Thai actor and singer (born 1995)

Jirayu La-ongmanee (จิรายุ ละอองมณี; ; born 29 October 1995), nicknamed Kao (เก้า), is a Thai actor and singer. He has starred in several Thai films and television series and has done advertising work. Currently, he is also the vocalist for Retrospect and a guitarist of Bad Baboon

==Early life and education==
Jirayu La-ongmanee was born in Rayong and moved to Bangkok when he was 3 months old with his mother, Woranuch La-ongmanee. He went to Amatyakul School and entered the entertainment industry at the age of five. Jirayu graduated with a bachelor's degree from the College of Social Communication Innovation, Srinakharinwirot University, and a master's degree from the School of Communication Arts, Sripatum University.

==Career==
Jirayu began acting in several television soap operas (lakorn), becoming widely noted for his role as Santi in 2005 Fa Krachang Dao. He was then invited to try for a cinematic role in King Naresuan, in which he played the role of young Boonthing. He has since acted in four other films and has numerous television and advertising work.

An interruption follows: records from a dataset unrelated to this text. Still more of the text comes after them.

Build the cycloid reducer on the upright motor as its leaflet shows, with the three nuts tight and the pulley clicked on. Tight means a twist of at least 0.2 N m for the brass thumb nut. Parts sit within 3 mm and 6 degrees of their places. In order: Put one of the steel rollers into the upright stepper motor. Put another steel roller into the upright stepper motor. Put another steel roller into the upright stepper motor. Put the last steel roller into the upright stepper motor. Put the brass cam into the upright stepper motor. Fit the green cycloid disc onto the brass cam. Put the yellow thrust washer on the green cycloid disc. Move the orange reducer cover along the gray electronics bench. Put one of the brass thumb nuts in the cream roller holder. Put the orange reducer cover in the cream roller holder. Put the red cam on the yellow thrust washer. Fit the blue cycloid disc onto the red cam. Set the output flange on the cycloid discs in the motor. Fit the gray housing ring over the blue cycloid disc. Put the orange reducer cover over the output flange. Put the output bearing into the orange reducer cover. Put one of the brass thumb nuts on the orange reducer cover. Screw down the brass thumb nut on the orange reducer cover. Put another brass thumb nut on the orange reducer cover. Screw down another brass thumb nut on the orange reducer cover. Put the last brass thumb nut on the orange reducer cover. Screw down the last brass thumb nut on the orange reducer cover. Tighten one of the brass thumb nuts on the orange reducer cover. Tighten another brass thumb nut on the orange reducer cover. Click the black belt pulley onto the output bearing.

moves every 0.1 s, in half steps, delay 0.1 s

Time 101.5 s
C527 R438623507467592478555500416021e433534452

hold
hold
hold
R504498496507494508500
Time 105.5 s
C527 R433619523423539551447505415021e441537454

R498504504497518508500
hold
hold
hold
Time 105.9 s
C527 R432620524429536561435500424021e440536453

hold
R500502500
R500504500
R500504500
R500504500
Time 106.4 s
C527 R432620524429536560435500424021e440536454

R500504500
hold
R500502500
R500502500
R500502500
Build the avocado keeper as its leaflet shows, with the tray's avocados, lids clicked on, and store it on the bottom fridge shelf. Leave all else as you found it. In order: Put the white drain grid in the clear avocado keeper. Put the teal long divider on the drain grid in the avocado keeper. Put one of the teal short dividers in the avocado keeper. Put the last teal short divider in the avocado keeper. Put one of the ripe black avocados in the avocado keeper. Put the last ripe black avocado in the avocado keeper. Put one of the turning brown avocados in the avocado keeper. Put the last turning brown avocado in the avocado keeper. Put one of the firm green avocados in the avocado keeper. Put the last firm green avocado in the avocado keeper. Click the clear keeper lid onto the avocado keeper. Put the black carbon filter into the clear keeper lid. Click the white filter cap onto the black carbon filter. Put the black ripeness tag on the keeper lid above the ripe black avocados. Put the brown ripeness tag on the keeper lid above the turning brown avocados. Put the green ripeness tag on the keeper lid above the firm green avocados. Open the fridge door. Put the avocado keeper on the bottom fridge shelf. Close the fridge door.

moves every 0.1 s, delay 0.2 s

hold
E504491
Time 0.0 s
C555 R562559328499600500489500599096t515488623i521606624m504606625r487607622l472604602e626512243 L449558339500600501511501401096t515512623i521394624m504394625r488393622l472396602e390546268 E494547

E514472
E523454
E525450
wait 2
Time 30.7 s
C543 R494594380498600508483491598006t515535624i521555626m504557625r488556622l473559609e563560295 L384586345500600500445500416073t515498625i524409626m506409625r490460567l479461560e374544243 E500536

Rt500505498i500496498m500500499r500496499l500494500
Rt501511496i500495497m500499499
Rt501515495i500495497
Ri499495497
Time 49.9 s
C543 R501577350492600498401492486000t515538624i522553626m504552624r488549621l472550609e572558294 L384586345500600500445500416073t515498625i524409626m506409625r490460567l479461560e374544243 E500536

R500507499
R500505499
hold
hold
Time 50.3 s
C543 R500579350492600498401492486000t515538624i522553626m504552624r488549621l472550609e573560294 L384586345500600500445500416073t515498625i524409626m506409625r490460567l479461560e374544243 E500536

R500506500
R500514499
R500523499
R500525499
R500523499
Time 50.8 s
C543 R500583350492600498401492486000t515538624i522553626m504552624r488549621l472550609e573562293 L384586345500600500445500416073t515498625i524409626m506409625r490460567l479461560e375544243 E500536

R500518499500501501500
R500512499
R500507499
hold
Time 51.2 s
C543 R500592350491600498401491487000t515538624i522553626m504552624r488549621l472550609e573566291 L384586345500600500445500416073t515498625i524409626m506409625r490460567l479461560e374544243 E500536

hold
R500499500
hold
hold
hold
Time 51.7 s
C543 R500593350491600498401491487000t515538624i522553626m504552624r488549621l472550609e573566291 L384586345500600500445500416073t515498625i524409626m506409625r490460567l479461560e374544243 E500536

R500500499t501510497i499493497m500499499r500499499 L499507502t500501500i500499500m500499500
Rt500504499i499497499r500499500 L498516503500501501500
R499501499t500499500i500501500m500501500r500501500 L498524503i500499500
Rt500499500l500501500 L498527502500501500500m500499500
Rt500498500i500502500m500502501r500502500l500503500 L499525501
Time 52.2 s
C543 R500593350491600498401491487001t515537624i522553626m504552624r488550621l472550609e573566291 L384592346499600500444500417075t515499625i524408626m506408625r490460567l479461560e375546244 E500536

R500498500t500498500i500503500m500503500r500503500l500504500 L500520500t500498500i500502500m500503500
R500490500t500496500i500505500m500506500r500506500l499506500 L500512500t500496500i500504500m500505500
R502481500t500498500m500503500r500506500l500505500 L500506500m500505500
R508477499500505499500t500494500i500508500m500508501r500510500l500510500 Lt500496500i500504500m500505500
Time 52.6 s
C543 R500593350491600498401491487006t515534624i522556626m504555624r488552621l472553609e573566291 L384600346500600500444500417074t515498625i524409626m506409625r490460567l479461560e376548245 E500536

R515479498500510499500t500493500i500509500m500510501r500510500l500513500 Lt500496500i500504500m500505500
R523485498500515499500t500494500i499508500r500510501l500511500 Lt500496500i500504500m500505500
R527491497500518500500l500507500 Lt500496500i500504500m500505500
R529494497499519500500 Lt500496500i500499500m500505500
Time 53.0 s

Jirayu gained popularity after he starred in the 2011 Thai comedy film, SuckSeed. He won Daradaiy The GREAT Awards 2011 Best Actor for the role. After his success from SuckSeed, in 2012 La-ongmanee starred opposite Nattasha Nauljam in a short movie "Just a Second" and Sutatta Udomsilp in a romantic film, Seven Something, directed by Jira Maligool, Adisorn Trisirikasem and Paween Purikitpanya. He won the 29th Saraswati Royal Awards Best Supporting Actor for the film.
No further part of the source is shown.